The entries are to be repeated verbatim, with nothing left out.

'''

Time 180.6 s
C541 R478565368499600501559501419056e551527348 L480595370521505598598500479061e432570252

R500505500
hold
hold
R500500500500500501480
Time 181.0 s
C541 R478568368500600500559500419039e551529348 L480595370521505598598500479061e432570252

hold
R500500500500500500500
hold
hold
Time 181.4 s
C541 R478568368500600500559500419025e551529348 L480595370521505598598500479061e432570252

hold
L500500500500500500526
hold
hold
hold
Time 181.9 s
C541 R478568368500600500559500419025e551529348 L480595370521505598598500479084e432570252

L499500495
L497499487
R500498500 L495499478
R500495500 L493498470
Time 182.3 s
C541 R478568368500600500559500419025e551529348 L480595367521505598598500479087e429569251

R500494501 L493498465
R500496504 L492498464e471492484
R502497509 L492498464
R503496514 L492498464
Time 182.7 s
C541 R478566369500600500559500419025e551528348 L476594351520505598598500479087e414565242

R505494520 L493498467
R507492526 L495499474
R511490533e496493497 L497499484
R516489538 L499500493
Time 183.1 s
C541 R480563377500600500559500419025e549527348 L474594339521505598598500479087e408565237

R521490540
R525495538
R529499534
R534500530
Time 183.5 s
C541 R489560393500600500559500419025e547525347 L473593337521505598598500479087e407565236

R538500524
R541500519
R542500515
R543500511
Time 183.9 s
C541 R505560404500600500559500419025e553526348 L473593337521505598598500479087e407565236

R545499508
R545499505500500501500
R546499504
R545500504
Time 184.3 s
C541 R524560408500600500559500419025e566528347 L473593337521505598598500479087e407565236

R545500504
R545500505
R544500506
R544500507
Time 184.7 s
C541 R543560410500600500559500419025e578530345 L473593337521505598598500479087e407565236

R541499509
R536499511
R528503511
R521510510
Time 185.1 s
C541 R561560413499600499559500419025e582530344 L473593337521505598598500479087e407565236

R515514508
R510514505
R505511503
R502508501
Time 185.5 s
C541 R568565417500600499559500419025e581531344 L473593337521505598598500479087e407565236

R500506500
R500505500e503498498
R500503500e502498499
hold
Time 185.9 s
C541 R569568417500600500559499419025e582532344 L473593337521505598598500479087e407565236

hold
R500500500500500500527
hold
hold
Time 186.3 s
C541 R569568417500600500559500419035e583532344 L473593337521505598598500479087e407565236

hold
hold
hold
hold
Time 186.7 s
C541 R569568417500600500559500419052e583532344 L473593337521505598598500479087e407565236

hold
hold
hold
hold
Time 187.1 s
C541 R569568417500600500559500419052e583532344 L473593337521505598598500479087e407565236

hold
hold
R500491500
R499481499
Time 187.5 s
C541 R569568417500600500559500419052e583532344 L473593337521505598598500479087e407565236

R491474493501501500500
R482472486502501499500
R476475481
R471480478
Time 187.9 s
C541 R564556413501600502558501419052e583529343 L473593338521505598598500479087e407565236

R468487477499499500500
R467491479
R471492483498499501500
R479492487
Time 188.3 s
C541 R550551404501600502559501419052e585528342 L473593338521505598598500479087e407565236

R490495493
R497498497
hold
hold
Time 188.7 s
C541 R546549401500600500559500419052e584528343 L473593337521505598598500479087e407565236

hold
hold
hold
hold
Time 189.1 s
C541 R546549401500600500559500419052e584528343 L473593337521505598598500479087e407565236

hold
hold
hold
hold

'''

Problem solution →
Time 180.6 s
C541 R478565368499600501559501419056e551527348 L480595370521505598598500479061e432570252

R500505500
hold
hold
R500500500500500501480
Time 181.0 s
C541 R478568368500600500559500419039e551529348 L480595370521505598598500479061e432570252

hold
R500500500500500500500
hold
hold
Time 181.4 s
C541 R478568368500600500559500419025e551529348 L480595370521505598598500479061e432570252

hold
L500500500500500500526
hold
hold
hold
Time 181.9 s
C541 R478568368500600500559500419025e551529348 L480595370521505598598500479084e432570252

L499500495
L497499487
R500498500 L495499478
R500495500 L493498470
Time 182.3 s
C541 R478568368500600500559500419025e551529348 L480595367521505598598500479087e429569251

R500494501 L493498465
R500496504 L492498464e471492484
R502497509 L492498464
R503496514 L492498464
Time 182.7 s
C541 R478566369500600500559500419025e551528348 L476594351520505598598500479087e414565242

R505494520 L493498467
R507492526 L495499474
R511490533e496493497 L497499484
R516489538 L499500493
Time 183.1 s
C541 R480563377500600500559500419025e549527348 L474594339521505598598500479087e408565237

R521490540
R525495538
R529499534
R534500530
Time 183.5 s
C541 R489560393500600500559500419025e547525347 L473593337521505598598500479087e407565236

R538500524
R541500519
R542500515
R543500511
Time 183.9 s
C541 R505560404500600500559500419025e553526348 L473593337521505598598500479087e407565236

R545499508
R545499505500500501500
R546499504
R545500504
Time 184.3 s
C541 R524560408500600500559500419025e566528347 L473593337521505598598500479087e407565236

R545500504
R545500505
R544500506
R544500507
Time 184.7 s
C541 R543560410500600500559500419025e578530345 L473593337521505598598500479087e407565236

R541499509
R536499511
R528503511
R521510510
Time 185.1 s
C541 R561560413499600499559500419025e582530344 L473593337521505598598500479087e407565236

R515514508
R510514505
R505511503
R502508501
Time 185.5 s
C541 R568565417500600499559500419025e581531344 L473593337521505598598500479087e407565236

R500506500
R500505500e503498498
R500503500e502498499
hold
Time 185.9 s
C541 R569568417500600500559499419025e582532344 L473593337521505598598500479087e407565236

hold
R500500500500500500527
hold
hold
Time 186.3 s
C541 R569568417500600500559500419035e583532344 L473593337521505598598500479087e407565236

hold
hold
hold
hold
Time 186.7 s
C541 R569568417500600500559500419052e583532344 L473593337521505598598500479087e407565236

hold
hold
hold
hold
Time 187.1 s
C541 R569568417500600500559500419052e583532344 L473593337521505598598500479087e407565236

hold
hold
R500491500
R499481499
Time 187.5 s
C541 R569568417500600500559500419052e583532344 L473593337521505598598500479087e407565236

R491474493501501500500
R482472486502501499500
R476475481
R471480478
Time 187.9 s
C541 R564556413501600502558501419052e583529343 L473593338521505598598500479087e407565236

R468487477499499500500
R467491479
R471492483498499501500
R479492487
Time 188.3 s
C541 R550551404501600502559501419052e585528342 L473593338521505598598500479087e407565236

R490495493
R497498497
hold
hold
Time 188.7 s
C541 R546549401500600500559500419052e584528343 L473593337521505598598500479087e407565236

hold
hold
hold
hold
Time 189.1 s
C541 R546549401500600500559500419052e584528343 L473593337521505598598500479087e407565236

hold
hold
hold
hold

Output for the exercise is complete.